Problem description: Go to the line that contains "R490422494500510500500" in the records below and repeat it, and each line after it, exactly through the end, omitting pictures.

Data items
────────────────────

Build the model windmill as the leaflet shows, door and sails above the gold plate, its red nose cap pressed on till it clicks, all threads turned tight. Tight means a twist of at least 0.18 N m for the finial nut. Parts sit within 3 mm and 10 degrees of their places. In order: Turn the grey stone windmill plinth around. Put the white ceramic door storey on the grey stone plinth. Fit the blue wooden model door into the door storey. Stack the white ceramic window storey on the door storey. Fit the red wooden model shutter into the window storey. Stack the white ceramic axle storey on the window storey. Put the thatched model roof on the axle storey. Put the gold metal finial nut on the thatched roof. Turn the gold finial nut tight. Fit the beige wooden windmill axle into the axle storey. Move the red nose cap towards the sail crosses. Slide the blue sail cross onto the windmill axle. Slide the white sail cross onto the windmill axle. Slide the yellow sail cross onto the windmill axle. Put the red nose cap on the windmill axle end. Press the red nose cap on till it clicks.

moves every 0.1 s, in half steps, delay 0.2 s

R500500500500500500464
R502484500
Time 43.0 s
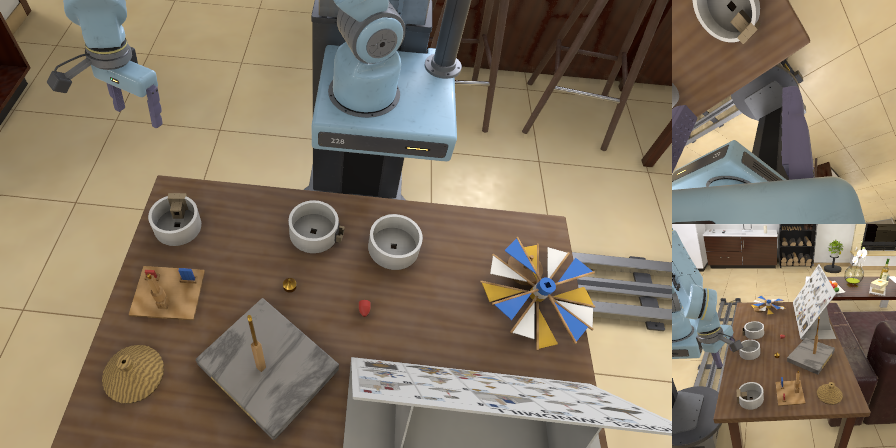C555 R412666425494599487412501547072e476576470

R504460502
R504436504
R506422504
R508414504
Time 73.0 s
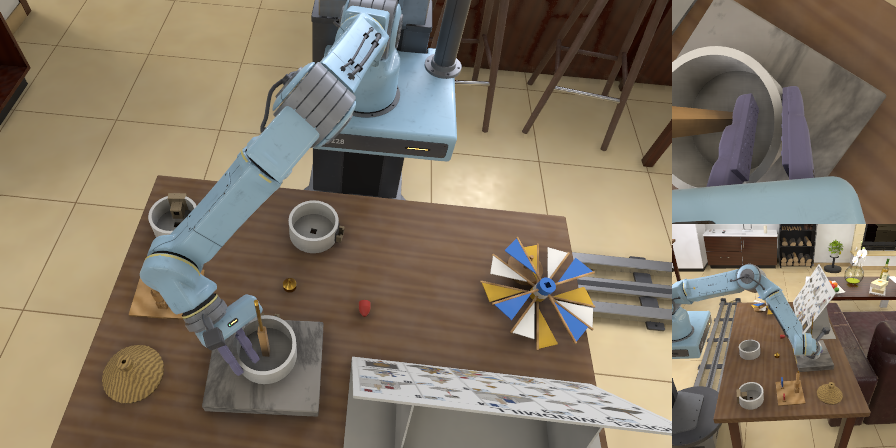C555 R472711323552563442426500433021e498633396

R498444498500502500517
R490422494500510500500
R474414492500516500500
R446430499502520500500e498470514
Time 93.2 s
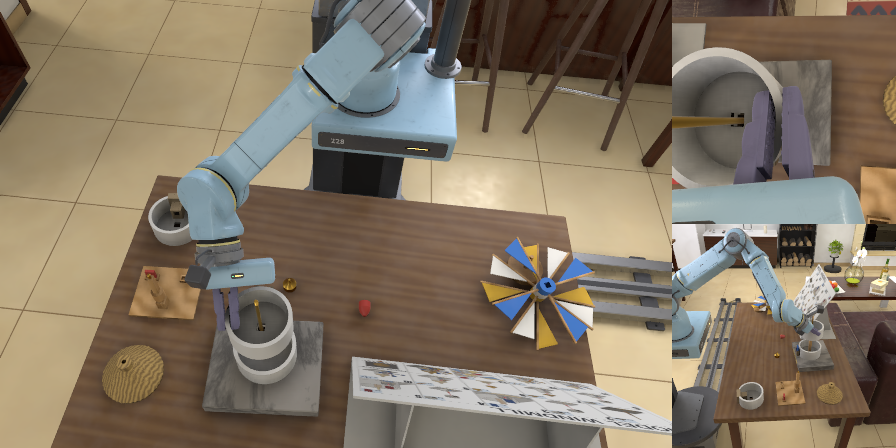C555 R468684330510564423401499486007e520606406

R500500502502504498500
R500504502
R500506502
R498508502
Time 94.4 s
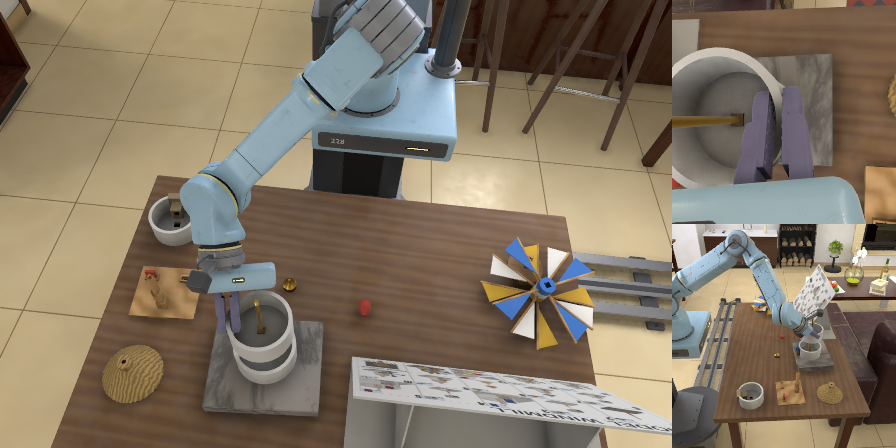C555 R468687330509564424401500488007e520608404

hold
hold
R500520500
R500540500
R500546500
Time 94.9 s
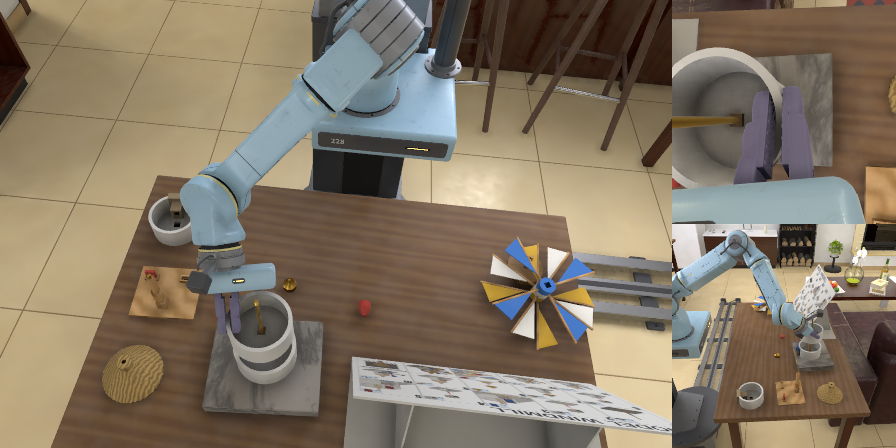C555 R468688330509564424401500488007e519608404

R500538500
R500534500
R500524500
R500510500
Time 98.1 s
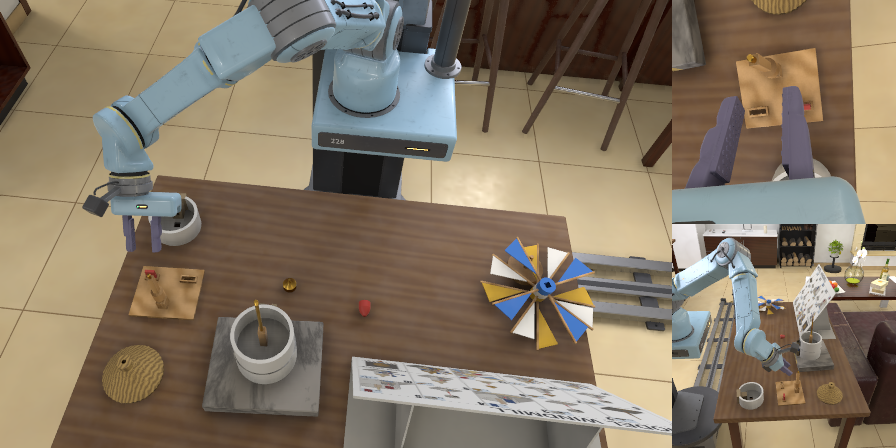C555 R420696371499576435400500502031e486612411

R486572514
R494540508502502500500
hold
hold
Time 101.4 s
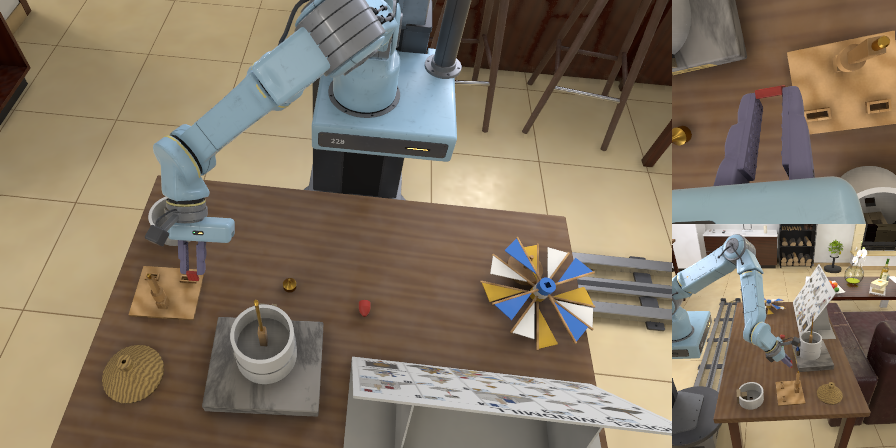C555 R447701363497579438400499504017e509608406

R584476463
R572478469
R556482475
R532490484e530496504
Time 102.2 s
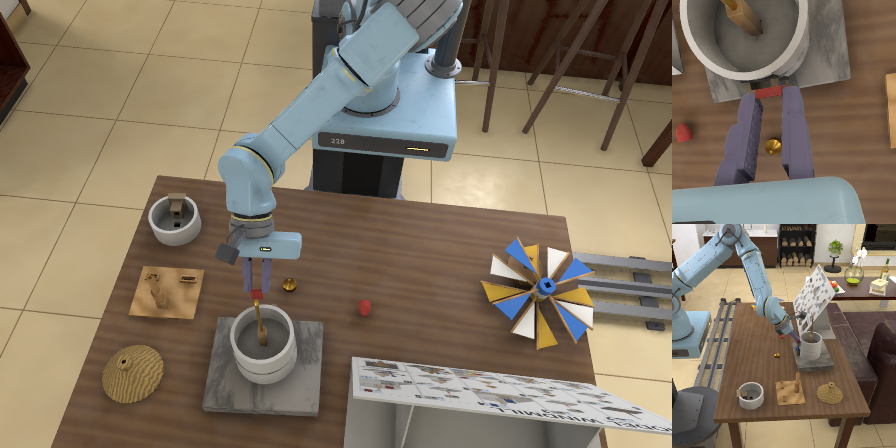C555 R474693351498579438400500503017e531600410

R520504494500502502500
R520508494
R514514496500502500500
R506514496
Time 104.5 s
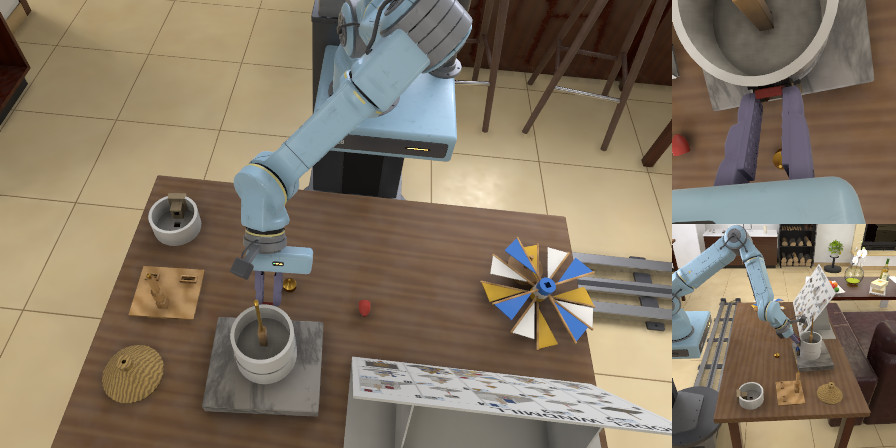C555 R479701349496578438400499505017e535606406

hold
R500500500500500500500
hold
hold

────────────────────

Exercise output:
R490422494500510500500
R474414492500516500500
R446430499502520500500e498470514
Time 93.2 s
C555 R468684330510564423401499486007e520606406

R500500502502504498500
R500504502
R500506502
R498508502
Time 94.4 s
C555 R468687330509564424401500488007e520608404

hold
hold
R500520500
R500540500
R500546500
Time 94.9 s
C555 R468688330509564424401500488007e519608404

R500538500
R500534500
R500524500
R500510500
Time 98.1 s
C555 R420696371499576435400500502031e486612411

R486572514
R494540508502502500500
hold
hold
Time 101.4 s
C555 R447701363497579438400499504017e509608406

R584476463
R572478469
R556482475
R532490484e530496504
Time 102.2 s
C555 R474693351498579438400500503017e531600410

R520504494500502502500
R520508494
R514514496500502500500
R506514496
Time 104.5 s
C555 R479701349496578438400499505017e535606406

hold
R500500500500500500500
hold
hold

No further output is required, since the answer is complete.